Translating your content title using Google Translate API to use in a URL

Following my previous posts on How to handle non-English characters in ASP.NET MVC routes, Build pretty clean URL for your dynamic pages using JavaScript and Non English Words in URL I decided to share another simple tip that let you translate what your user inserts as content’s title (that can be a blog post title, a page name or a news headline) automatically using Google Translate API.

Let me explain it with an example. Suppose that you have a news system in Persian language and your end user enters a Persian phrase like “این یک عنوان خبر است” as the headline of a news story. From SEO point of view it’s better we include original headline words in URL (like something that I explained in this post) instead of using an integer ID or GUID (e.g. /news/?id=1 or /news/1.aspx, etc.) but as we discussed on in that post, including non-English characters in URLs is not the best way!
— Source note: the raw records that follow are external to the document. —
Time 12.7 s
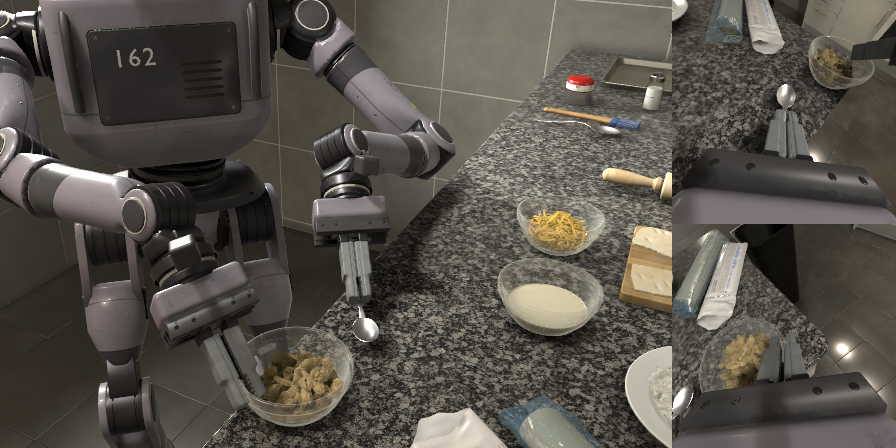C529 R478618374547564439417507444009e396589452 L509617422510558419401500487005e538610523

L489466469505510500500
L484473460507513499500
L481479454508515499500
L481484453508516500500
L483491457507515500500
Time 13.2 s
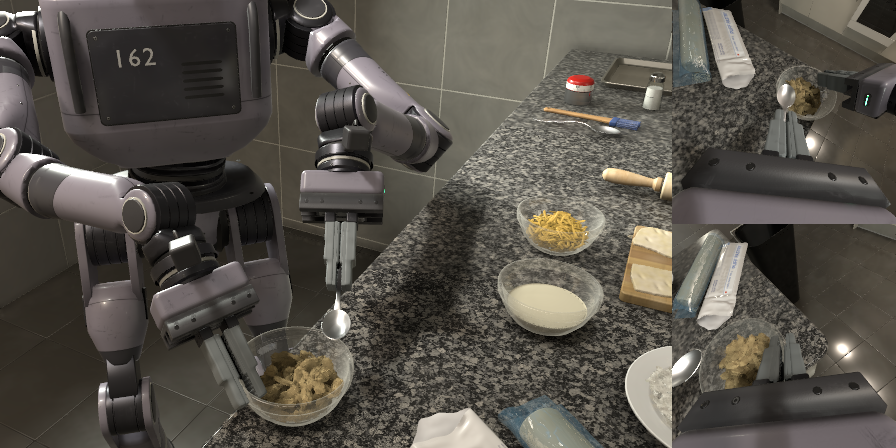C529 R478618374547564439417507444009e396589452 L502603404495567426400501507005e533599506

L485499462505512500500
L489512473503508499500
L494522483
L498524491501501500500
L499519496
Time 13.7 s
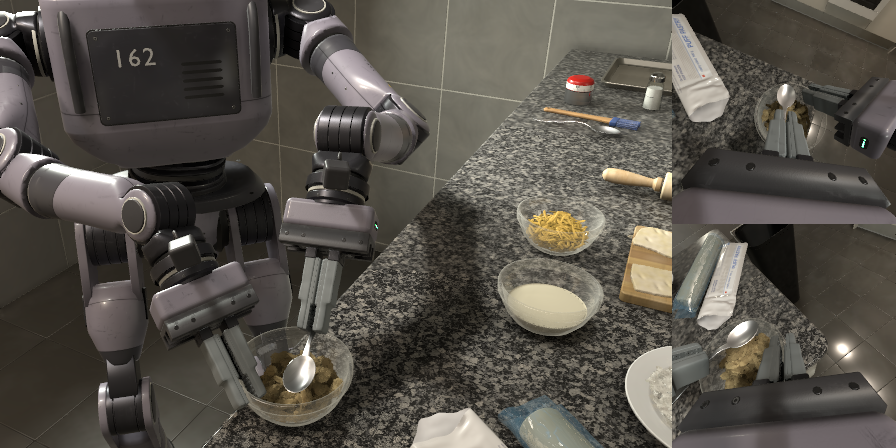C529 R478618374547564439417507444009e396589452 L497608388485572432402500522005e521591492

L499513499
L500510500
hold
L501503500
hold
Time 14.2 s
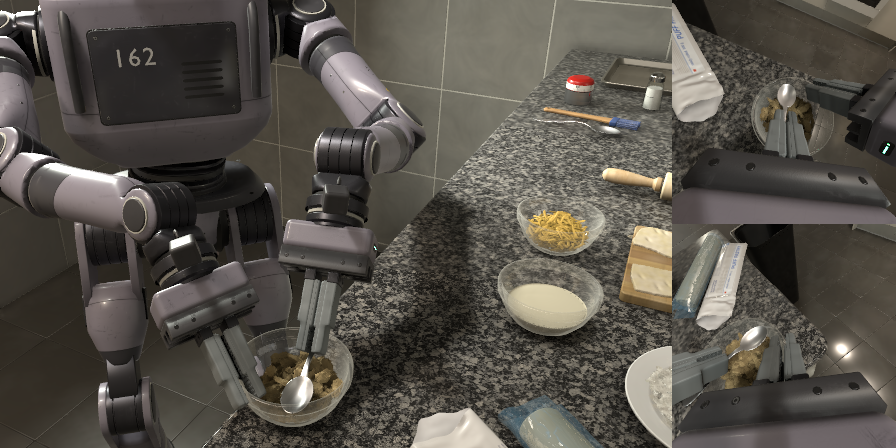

I just wanted to have something like /news/story/this-is-a-title and didn’t want to force user translate his words into English in order to use in URL field.

A few days ago I was thinking on this topic and decided to try a trick to utilize Google Translate API (which has recently started supporting Persian language as well) to translate such titles into meaningful English phrases and then clean them using the way I described in this post.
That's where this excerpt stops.